View Full Version : 'bots and phpLD
kickass
08-27-2005, 05:44 PM
I remember Sharr posting about this- Googlebots and other arachnids are going absolutely nuts on phpLD sites and returning MANY more links than actually exist.
Then Jim Westergren offered me a sitemap of my site made by a site he used- well, thanks Jim, but a LARGE portion of my site was unspidered and unspiderable by that particular tool, namely my PR6 WordPress Blog. He also mentioned that he had a lotta duplication in phpLD when he used this tool (I believe he has the locally installed version, though I tried the web version and it did the same thing on the phpLD area.) That sent me on a search for a better tool to accomplish this, one which would grab my wordpress links, which I found:
johannesmueller.com/gs/
The first time I ran this tool, which sends its own arachnids all over your site, it went totally nuts the same way that Sharr described the googlebots do. I'm sure the same problem exists on the google python sitemap generator.
This bit seems to be the problem:
Content visible to registered users only.
This is a bit of the url in repeated links. For example:
http://kickasswebdesign.com/webgeekdir/Java/root+'/ASP_NET/
Now, if you look at my directory structure you'll see that ASP_NET is not a child of Java. But every one of the directories and subs were duplicated in this way in multiple urls and all had that same root+' within the url and at different, and sometimes repeated, levels.
Now, when I'm using this program locally I can filter that bit out and none of these mutant and nonexistent urls will show up. But how do I do this for googlebots?

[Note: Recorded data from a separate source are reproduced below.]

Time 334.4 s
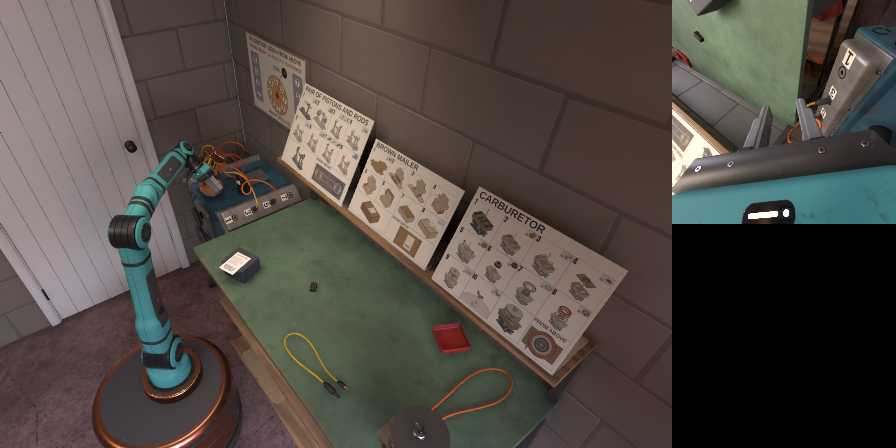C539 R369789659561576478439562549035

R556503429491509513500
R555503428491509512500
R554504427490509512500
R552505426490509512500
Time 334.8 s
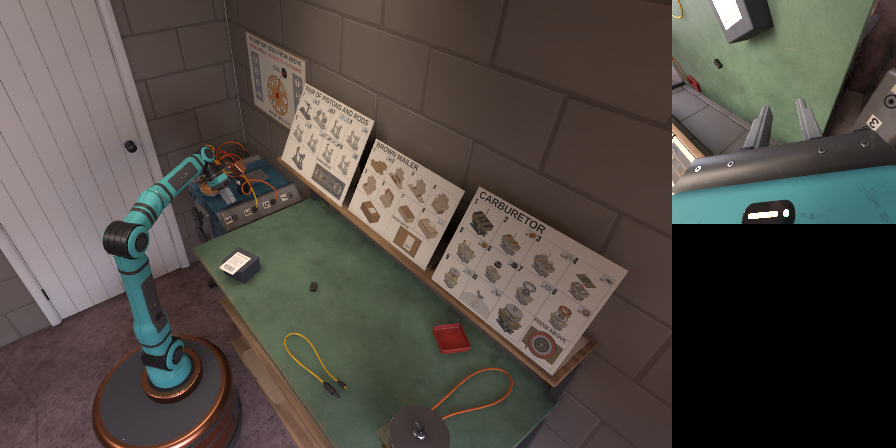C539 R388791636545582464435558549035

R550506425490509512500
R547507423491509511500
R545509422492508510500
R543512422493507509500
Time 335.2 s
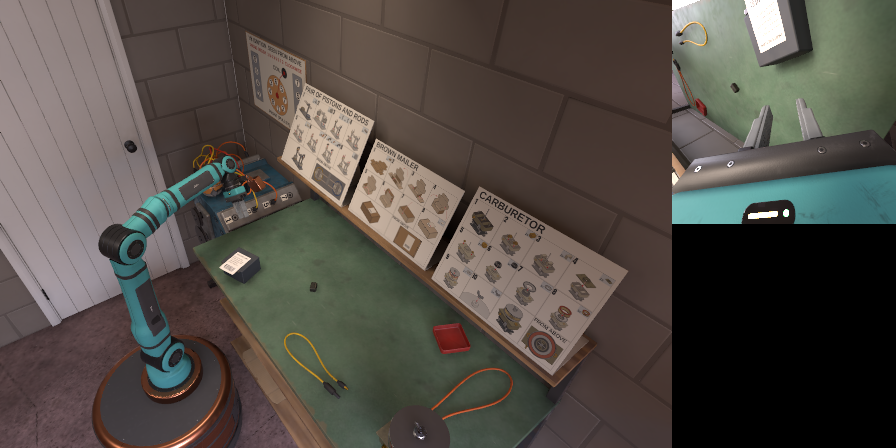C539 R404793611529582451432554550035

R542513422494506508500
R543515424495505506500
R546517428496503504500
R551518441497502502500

Anyway, I'm posting this in hopes this will spark a lightbulb moment for one of you coding gurus. Is there a bit of code that needs to be changed? an .htaccess rule that can be written? A miracle bullet for robots.txt? There's gotta be something. Otherwise those of us who develop large directories might end up with beaucoup bandwidth and server performance issues and hosts might make phpLD perscripta non grata.
minstrel
08-27-2005, 07:46 PM
This increased googlebot activity is being reported all over for the last couple of weeks, kickass -- on all different types of sites, too -- forums, dynamic sites, static sites.

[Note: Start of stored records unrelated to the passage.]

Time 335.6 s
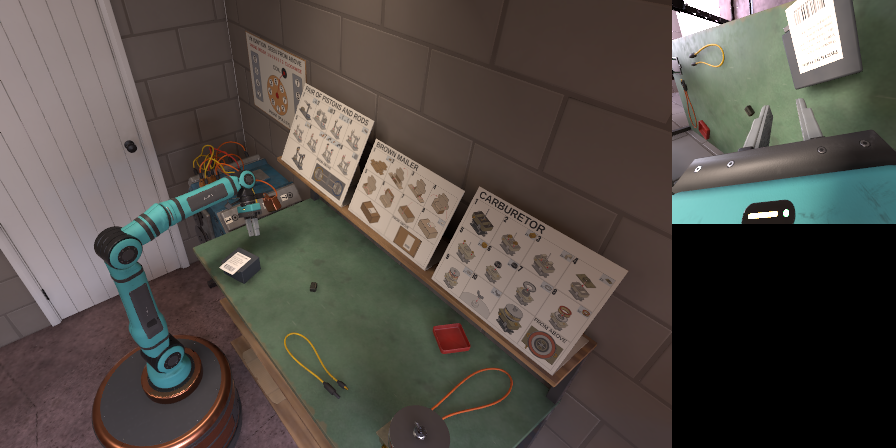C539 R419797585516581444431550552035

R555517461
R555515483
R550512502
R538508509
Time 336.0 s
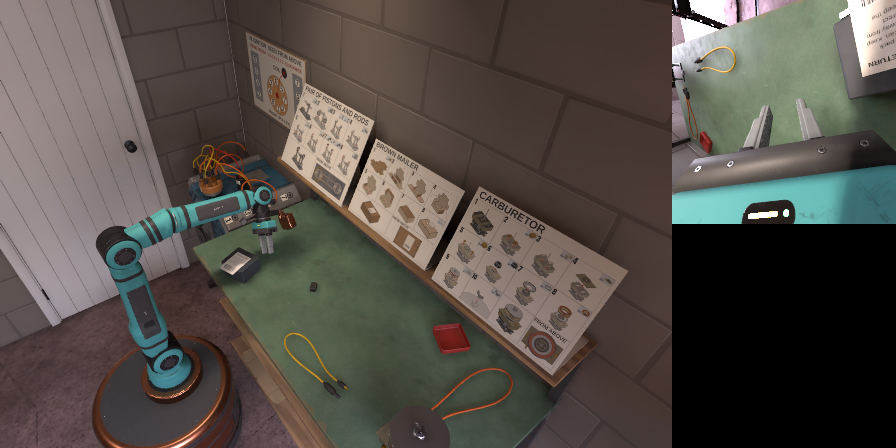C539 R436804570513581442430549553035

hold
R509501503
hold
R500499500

I don't think it's a phpld problem. Something's up with Google or Googlebot.
kickass
08-28-2005, 08:18 PM
Increased activity just indicates one of google's updates is coming. What I described above is NOT that. It's the way the bots end up stuck in some kind of loop and show 10,000 links where only a few hundred actually exist, a big problem that may hurt all of us in the way google perceives our site.
minstrel
08-29-2005, 06:41 AM
I understood that but it's not a problem with phpld, or at least not just with phpld.
The first report I saw about Googlebot doing this was last fall in a DigitalPoint thread regarding a phpBB forum -- I believe the member's name was Sammy or something like that.
More recently, there have been several reports of similar activity at DigitalPoint and elsewhere.
Ap0s7le
08-29-2005, 08:10 AM
This isn't a "fix", as I'm not a javascript person and haven't had time to look into it.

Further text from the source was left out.